From aefa67b3b1125d4246053b564fab9481d1562071 Mon Sep 17 00:00:00 2001
From: Umberto Lupo <umberto.lupo@epfl.ch>
Date: Wed, 24 Jan 2024 15:26:30 +0100
Subject: [PATCH] Improve compute_num_correct_matchings

---
 diffpass/data_utils.py | 22 ++++++++++++++--------
 diffpass/train.py      | 26 +++++++++++++++-----------
 nbs/data_utils.ipynb   | 22 ++++++++++++++--------
 nbs/train.ipynb        | 26 +++++++++++++++-----------
 4 files changed, 58 insertions(+), 38 deletions(-)

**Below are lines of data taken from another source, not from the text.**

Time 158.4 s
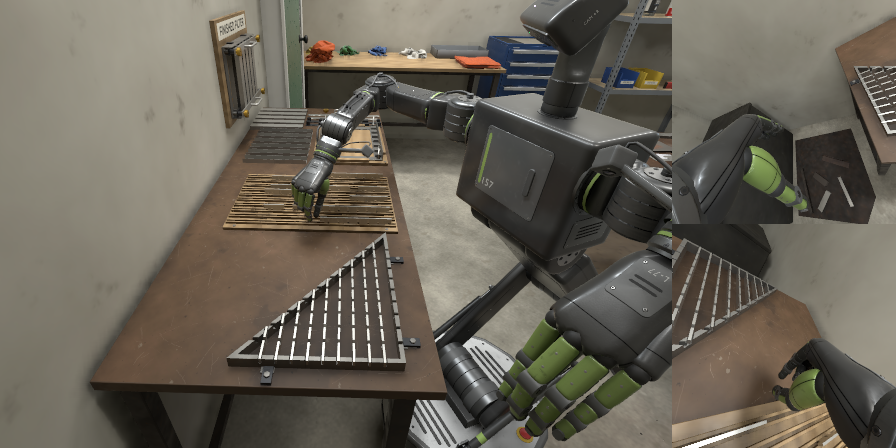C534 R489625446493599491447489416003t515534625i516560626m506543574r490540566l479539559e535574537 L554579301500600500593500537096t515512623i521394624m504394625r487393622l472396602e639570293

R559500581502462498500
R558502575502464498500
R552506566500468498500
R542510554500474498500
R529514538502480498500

diff --git a/diffpass/data_utils.py b/diffpass/data_utils.py
index 1dadbb8..fd97498 100644
--- a/diffpass/data_utils.py
+++ b/diffpass/data_utils.py
@@ -208,27 +208,33 @@ def get_single_and_paired_seqs(
     """Single and paired sequences from two MSAs. The paired sequences are returned as a list of
     dictionaries, where the keys are the concatenated sequences and the values are the number of
     times that pair appears in the concatenated MSA."""
-    x_seqs = []
-    y_seqs = []
+    x_seqs_by_group = []
+    y_seqs_by_group = []
 
     idx = 0
-    xy_seqs_to_counts = []
+    xy_seqs_to_counts_by_group = []
     for s in group_sizes:
         x_seqs_this_group = list(zip(*msa_x[idx : s + idx]))[1]

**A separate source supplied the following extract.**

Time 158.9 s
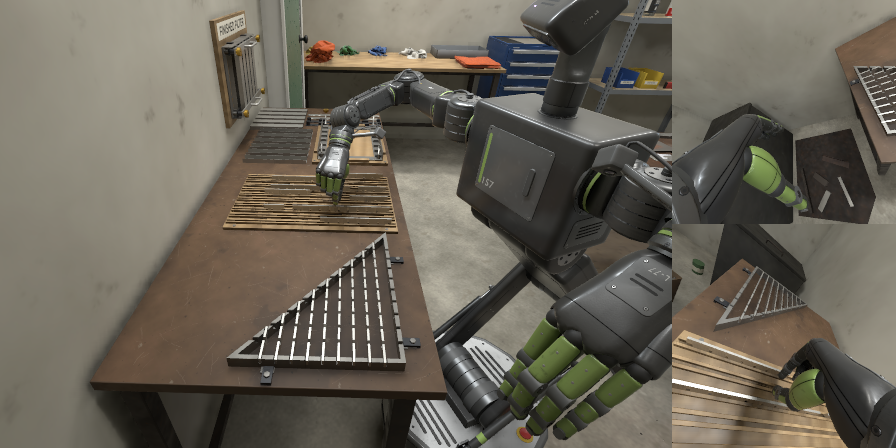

-        x_seqs.append(x_seqs_this_group)
+        x_seqs_by_group.append(x_seqs_this_group)
         y_seqs_this_group = list(zip(*msa_y[idx : s + idx]))[1]

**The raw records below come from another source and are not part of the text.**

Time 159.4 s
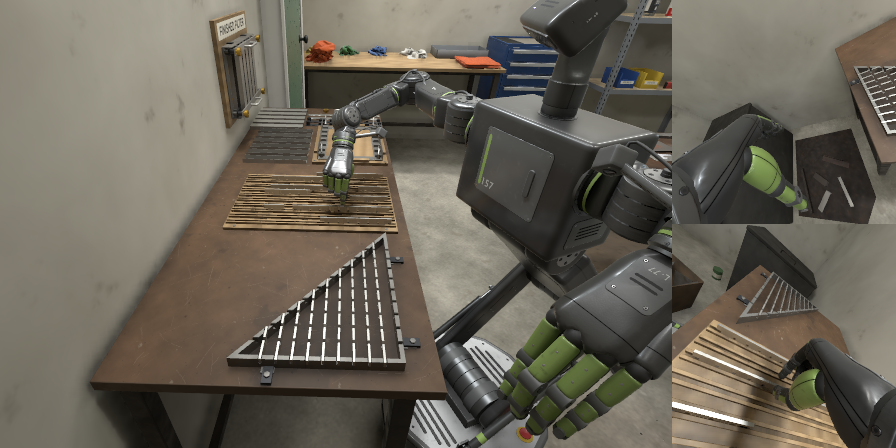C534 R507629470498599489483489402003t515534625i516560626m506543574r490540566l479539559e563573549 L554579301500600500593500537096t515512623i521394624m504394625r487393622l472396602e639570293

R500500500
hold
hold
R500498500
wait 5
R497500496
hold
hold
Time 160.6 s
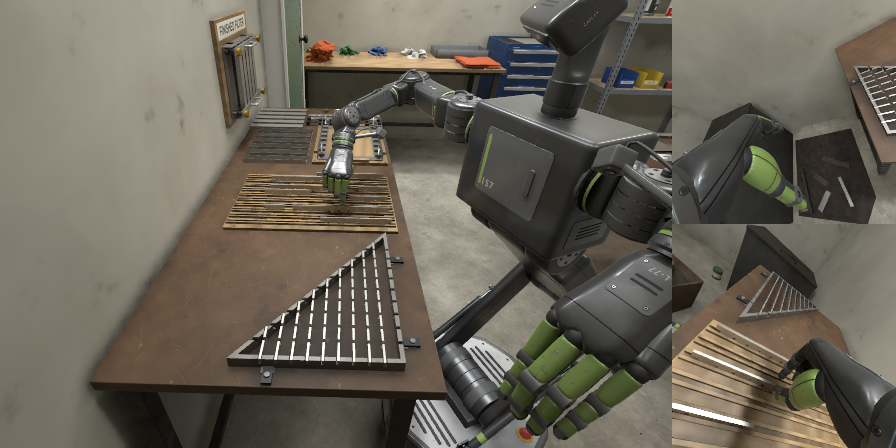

-        y_seqs.append(y_seqs_this_group)
+        y_seqs_by_group.append(y_seqs_this_group)
         xy_seqs_this_group = [
             f"{x_seq}:{y_seq}"
             for x_seq, y_seq in zip(x_seqs_this_group, y_seqs_this_group)
         ]
-        unique_xy, counts_xy = np.unique(
+        unique_xy_this_group, counts_xy_this_group = np.unique(
             np.array(xy_seqs_this_group), return_counts=True
         )
-        xy_seqs_to_counts.append(dict(zip(unique_xy, counts_xy)))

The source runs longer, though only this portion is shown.